The motorist on trial for dangerous driving causing serious injury to a neighbour saluted her the moment before she was struck across the legs by long iron bars that had gone sideways on his trailer.
Michael Herlihy, aged 38, of Derry, Rosscarbery, Co Cork, was yesterday on the second day of his trial at Cork Circuit Criminal Court. He has pleaded not guilty to charges of dangerous driving causing serious bodily harm to Frances O’Driscoll, aged 59, on April 16, 2016, at Causeway, Rosscarbery, and failing to take adequate precaution to prevent a load from falling from a vehicle.
“I spotted a woman out walking. I waved to her. I knew her. I passed her. I saw the woman after falling,” Mr Herlihy told gardaí.
A memo of that interview was read yesterday to Judge Brian O’Callaghan and the jury.
The defendant said he was too upset to speak at the scene but pointed to Mrs O’Driscoll’s home as it was being discussed that someone should go to notify her family of the accident.
“To this day, I don’t know what happened,” he said. “Not a morning or a night goes past that I don’t think about Frances O’Driscoll.”
He told gardaí the only reason he went back to the trailer to straighten up the bars afterwards was so as to prevent another accident.
The defendant had gone to Lissavard co-op that morning to buy 12 6m bars of steel for foundations of a wall he was building.
He said he strapped the bars to the bed of the trailer, leaving them overhanging at the back because of their length. He used a ratchet-style strap to tie them up and tied the strapping on to attachments at the side of the trailer. He recalled putting seatbelts on his two sons in the back of the 4x4.
In her closing speech to the jury, Siobhán Lankford, prosecuting, referred to the evidence of Thomas Brosnan, public service vehicle inspector, who made four pertinent points.
Firstly, he said it could have been made safer with a longer trailer. Failing that, two lashing straps could have been used to make it more secure. Thirdly, matting between the tailgate and the bars could have reduced the tendency to slide. Finally, the driver could have made more use of his wing mirrors to check his load was in its correct position.
Ms Lankford said that the defendant was qualified and experienced in securing loads to be lifted by a crane.
Referring to evidence of the driver travelling behind, Ms Lankford said gardaí calculated that the defendant travelled 327 metres to the point of the accident with the bars loose and slipping sideways on the trailer.
Ms Lankford said driving in such circumstances could be considered dangerous.
Tom Creed, defending, said in his closing speech the alleged dangerous driving was not as cut and dried as contended by the prosecution.
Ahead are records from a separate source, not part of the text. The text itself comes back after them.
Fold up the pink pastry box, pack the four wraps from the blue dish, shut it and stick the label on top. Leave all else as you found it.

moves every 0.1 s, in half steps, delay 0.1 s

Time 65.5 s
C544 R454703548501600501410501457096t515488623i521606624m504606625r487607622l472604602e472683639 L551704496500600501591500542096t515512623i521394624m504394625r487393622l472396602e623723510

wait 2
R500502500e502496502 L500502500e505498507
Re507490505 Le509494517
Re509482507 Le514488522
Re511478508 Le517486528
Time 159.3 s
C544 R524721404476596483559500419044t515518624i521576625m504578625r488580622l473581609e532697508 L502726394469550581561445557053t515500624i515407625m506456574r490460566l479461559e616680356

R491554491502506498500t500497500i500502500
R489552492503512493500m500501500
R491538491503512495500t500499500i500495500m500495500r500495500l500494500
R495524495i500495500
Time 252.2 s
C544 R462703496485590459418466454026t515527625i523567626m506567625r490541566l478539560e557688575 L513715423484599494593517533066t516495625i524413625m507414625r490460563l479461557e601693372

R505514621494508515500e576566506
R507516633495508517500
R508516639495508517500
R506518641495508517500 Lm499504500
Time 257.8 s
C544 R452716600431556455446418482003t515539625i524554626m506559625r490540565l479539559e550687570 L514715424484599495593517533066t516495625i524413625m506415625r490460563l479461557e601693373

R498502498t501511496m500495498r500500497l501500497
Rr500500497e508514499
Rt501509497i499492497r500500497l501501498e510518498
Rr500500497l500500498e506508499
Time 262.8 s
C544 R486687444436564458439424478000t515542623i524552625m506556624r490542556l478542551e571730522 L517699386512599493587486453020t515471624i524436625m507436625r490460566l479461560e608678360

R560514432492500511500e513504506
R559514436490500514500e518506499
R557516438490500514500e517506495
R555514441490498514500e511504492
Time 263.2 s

He said the bars may have been becoming loose for some distance but might only have been sideways to a greater degree for a short distance before the accident.
“I say the prosecution have not brought you [the jury] to the point where it was dangerous driving rather than careless driving,” said Mr Creed.
“It is open to you to bring in a verdict of careless driving causing serious injury. I am not going to suggest you go below that. To do so would be an insult to your intelligence.”